- Born: Michael Logan Gonne Redhead 30 December 1929
- Died: 31 August 2020 (aged 90)

Education
- Education: Westminster School University College London (PhD, 1970)
- Thesis: The Quantum Theory of Electron-Electron and Positron-Electron Collisions (1970)
- Doctoral advisor: Leonardo Castillejo

Philosophical work
- Era: Contemporary philosophy
- Region: Western philosophy
- School: Analytic Scientific structuralism
- Institutions: Wolfson College, Cambridge King's College London
- Doctoral students: Steven French
- Main interests: Metaphysics Philosophy of physics
- Notable ideas: Experimental metaphysics

= Michael Redhead =

British academic (1929–2020)

Michael Logan Gonne Redhead (30 December 1929 - 31 August 2020) was a British academic and philosopher of physics.

==Biography==
Redhead was born on 30 December 1929 in London and educated there at Westminster School.

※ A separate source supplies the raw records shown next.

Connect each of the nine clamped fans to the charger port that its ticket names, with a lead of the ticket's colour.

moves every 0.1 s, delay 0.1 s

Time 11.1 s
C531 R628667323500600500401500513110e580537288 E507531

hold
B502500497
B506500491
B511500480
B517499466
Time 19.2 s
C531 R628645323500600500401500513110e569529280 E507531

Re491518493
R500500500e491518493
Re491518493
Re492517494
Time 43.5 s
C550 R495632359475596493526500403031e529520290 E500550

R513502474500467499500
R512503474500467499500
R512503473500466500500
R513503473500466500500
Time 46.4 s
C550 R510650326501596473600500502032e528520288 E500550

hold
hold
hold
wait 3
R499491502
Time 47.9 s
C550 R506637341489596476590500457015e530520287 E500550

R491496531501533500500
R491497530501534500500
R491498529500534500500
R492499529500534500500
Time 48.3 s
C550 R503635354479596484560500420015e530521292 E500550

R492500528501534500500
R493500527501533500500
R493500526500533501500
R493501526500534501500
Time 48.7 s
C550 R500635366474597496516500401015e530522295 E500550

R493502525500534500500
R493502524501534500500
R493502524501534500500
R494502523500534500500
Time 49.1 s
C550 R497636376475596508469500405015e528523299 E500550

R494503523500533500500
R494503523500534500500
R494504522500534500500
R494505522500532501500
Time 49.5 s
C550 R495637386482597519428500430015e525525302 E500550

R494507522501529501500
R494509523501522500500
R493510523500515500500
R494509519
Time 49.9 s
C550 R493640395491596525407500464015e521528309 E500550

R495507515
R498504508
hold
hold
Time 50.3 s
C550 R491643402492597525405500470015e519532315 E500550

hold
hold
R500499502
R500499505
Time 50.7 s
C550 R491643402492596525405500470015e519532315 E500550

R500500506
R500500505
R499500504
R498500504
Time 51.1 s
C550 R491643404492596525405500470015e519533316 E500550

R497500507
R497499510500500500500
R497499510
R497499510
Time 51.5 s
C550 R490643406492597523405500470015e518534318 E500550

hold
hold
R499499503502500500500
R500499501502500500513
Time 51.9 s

Redhead was Centennial Professor in CPNSS (Centre for Philosophy of Natural and Social Science) at the London School of Economics and Political Science.

Redhead was an Emeritus Fellow of Wolfson College, Cambridge, and was Vice-President (1992–1996) and Acting President 1992 and 1993, Wolfson College, and formerly Head, CU Dept of History and Philosophy of Science.

He died on 31 August 2020 at the age of 90.